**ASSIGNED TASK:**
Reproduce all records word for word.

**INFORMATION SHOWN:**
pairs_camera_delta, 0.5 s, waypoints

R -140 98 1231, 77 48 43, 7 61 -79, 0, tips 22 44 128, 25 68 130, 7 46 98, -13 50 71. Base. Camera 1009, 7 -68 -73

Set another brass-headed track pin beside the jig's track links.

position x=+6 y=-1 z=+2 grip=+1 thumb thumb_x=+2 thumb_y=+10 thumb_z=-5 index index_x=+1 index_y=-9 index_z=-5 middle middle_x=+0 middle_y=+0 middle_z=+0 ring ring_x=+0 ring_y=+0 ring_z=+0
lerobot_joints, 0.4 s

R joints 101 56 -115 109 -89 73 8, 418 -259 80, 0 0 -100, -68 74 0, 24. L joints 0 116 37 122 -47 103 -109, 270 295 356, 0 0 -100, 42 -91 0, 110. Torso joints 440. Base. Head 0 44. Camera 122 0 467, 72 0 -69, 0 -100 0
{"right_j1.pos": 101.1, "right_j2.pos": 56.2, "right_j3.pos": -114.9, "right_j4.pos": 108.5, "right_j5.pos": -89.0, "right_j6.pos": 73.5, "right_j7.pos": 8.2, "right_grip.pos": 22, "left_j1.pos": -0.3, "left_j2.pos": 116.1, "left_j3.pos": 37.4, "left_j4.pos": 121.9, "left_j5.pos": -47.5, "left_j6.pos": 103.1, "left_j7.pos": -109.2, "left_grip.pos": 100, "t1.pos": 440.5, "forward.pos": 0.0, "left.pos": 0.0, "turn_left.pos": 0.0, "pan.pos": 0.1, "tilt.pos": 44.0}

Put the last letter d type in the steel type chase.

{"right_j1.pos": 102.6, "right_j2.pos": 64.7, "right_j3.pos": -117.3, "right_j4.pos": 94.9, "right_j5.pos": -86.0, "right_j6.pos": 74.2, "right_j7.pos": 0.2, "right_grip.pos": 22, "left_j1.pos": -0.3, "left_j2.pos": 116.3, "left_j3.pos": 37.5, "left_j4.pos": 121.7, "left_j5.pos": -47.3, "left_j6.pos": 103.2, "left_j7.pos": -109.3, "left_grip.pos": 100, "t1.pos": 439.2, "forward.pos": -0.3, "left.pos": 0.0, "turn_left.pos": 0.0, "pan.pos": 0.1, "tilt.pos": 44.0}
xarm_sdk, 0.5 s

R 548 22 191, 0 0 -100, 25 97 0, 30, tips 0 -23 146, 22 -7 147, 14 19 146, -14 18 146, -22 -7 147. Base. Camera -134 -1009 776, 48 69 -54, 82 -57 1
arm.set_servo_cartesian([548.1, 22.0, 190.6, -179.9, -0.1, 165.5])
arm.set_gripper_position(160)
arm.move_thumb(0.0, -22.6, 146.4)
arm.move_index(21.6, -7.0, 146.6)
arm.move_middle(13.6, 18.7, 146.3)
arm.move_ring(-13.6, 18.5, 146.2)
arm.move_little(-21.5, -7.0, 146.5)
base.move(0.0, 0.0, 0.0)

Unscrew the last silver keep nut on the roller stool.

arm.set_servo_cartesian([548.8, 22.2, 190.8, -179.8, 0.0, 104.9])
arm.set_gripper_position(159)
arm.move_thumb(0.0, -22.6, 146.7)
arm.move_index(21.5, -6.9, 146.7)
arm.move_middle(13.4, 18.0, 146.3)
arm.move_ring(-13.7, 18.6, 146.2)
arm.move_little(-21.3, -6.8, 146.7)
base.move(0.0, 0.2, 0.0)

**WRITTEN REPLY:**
pairs_camera_delta, 0.5 s, waypoints

R -140 98 1231, 77 48 43, 7 61 -79, 0, tips 22 44 128, 25 68 130, 7 46 98, -13 50 71. Base. Camera 1009, 7 -68 -73

Set another brass-headed track pin beside the jig's track links.

position x=+6 y=-1 z=+2 grip=+1 thumb thumb_x=+2 thumb_y=+10 thumb_z=-5 index index_x=+1 index_y=-9 index_z=-5 middle middle_x=+0 middle_y=+0 middle_z=+0 ring ring_x=+0 ring_y=+0 ring_z=+0
lerobot_joints, 0.4 s

R joints 101 56 -115 109 -89 73 8, 418 -259 80, 0 0 -100, -68 74 0, 24. L joints 0 116 37 122 -47 103 -109, 270 295 356, 0 0 -100, 42 -91 0, 110. Torso joints 440. Base. Head 0 44. Camera 122 0 467, 72 0 -69, 0 -100 0
{"right_j1.pos": 101.1, "right_j2.pos": 56.2, "right_j3.pos": -114.9, "right_j4.pos": 108.5, "right_j5.pos": -89.0, "right_j6.pos": 73.5, "right_j7.pos": 8.2, "right_grip.pos": 22, "left_j1.pos": -0.3, "left_j2.pos": 116.1, "left_j3.pos": 37.4, "left_j4.pos": 121.9, "left_j5.pos": -47.5, "left_j6.pos": 103.1, "left_j7.pos": -109.2, "left_grip.pos": 100, "t1.pos": 440.5, "forward.pos": 0.0, "left.pos": 0.0, "turn_left.pos": 0.0, "pan.pos": 0.1, "tilt.pos": 44.0}

Put the last letter d type in the steel type chase.

{"right_j1.pos": 102.6, "right_j2.pos": 64.7, "right_j3.pos": -117.3, "right_j4.pos": 94.9, "right_j5.pos": -86.0, "right_j6.pos": 74.2, "right_j7.pos": 0.2, "right_grip.pos": 22, "left_j1.pos": -0.3, "left_j2.pos": 116.3, "left_j3.pos": 37.5, "left_j4.pos": 121.7, "left_j5.pos": -47.3, "left_j6.pos": 103.2, "left_j7.pos": -109.3, "left_grip.pos": 100, "t1.pos": 439.2, "forward.pos": -0.3, "left.pos": 0.0, "turn_left.pos": 0.0, "pan.pos": 0.1, "tilt.pos": 44.0}
xarm_sdk, 0.5 s

R 548 22 191, 0 0 -100, 25 97 0, 30, tips 0 -23 146, 22 -7 147, 14 19 146, -14 18 146, -22 -7 147. Base. Camera -134 -1009 776, 48 69 -54, 82 -57 1
arm.set_servo_cartesian([548.1, 22.0, 190.6, -179.9, -0.1, 165.5])
arm.set_gripper_position(160)
arm.move_thumb(0.0, -22.6, 146.4)
arm.move_index(21.6, -7.0, 146.6)
arm.move_middle(13.6, 18.7, 146.3)
arm.move_ring(-13.6, 18.5, 146.2)
arm.move_little(-21.5, -7.0, 146.5)
base.move(0.0, 0.0, 0.0)

Unscrew the last silver keep nut on the roller stool.

arm.set_servo_cartesian([548.8, 22.2, 190.8, -179.8, 0.0, 104.9])
arm.set_gripper_position(159)
arm.move_thumb(0.0, -22.6, 146.7)
arm.move_index(21.5, -6.9, 146.7)
arm.move_middle(13.4, 18.0, 146.3)
arm.move_ring(-13.7, 18.6, 146.2)
arm.move_little(-21.3, -6.8, 146.7)
base.move(0.0, 0.2, 0.0)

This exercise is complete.